11.7.2 Problems with species identification

Lack of species-specific data collection forces fishery managers to use aggregated shark data in their analyses. This can lead to mismanagement because of the large variation in life history patterns exhibited by individual shark species. The lack of species-specific reporting is a global epidemic in shark fishery management. According to the United Nations Food and Agriculture Organization (FAO) records, in 1966 15.8% of reported world shark and ray landings were identified to species level, 30.9% to genus and 53.7% to order (Shotton, 1999). Thirty years later, only 8.8% of the world catch was reported to species level, 18.4% to genus and 55.3% to order. Six entire FAO reporting regions, the Atlantic West Central, Eastern Indian Ocean, North Eastern Pacific, Eastern Central Pacific, Western Central Pacific and Southwestern Pacific, did not report any catches to species level in 1996 and the six countries that lead the world in reported chondrichthyan landings (Indonesia, India, U.S.A., Pakistan, Mexico and Taiwan) did not report any catch at the species level. Of those, only the U.S.A. reported at the genus level.

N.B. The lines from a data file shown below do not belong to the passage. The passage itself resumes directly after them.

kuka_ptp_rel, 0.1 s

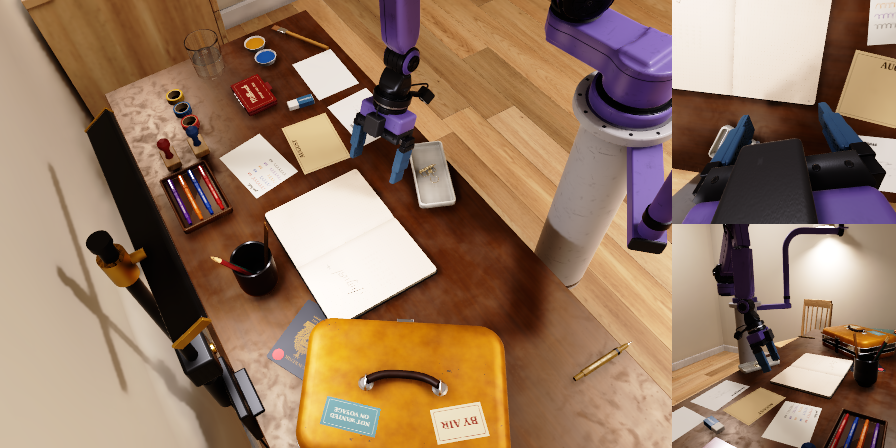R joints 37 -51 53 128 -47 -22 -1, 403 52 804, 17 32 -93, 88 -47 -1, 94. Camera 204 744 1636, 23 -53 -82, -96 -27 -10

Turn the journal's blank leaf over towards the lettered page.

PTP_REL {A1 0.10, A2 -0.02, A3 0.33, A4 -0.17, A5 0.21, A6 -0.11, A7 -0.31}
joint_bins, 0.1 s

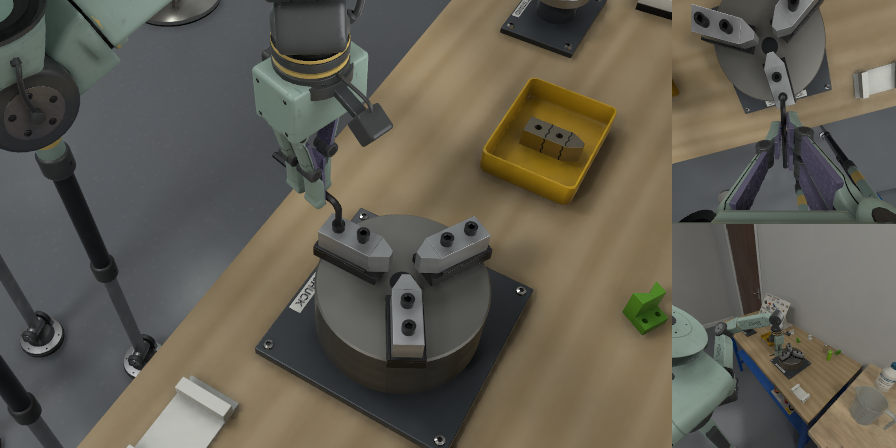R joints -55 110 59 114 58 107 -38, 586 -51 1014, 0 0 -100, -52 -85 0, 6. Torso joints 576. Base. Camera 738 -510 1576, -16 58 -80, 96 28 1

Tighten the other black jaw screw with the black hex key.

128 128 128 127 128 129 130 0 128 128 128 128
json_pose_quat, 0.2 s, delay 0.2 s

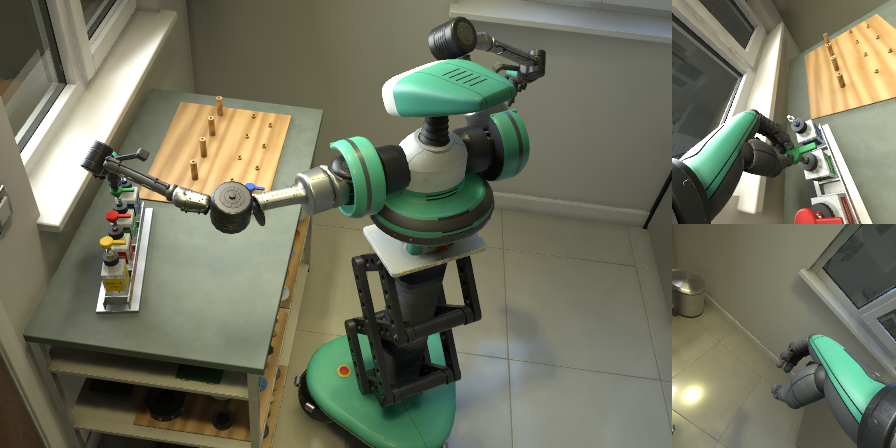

11.7.3 Materials used for species identification

Prior to the start of a shark fishery or as soon as possible after its start some type of species identification reference guide should be made available to fishers, observers, fish marketers and any others who will be responsible for recording catch or landing data. Identification guides vary in complexity based on the diversity of species present or captured in a region, the difficulty in distinguishing similar species, the level of education or training of the intended audience and the resources available to the author producing the guide. Section 3 provides a list of some regional identification guides.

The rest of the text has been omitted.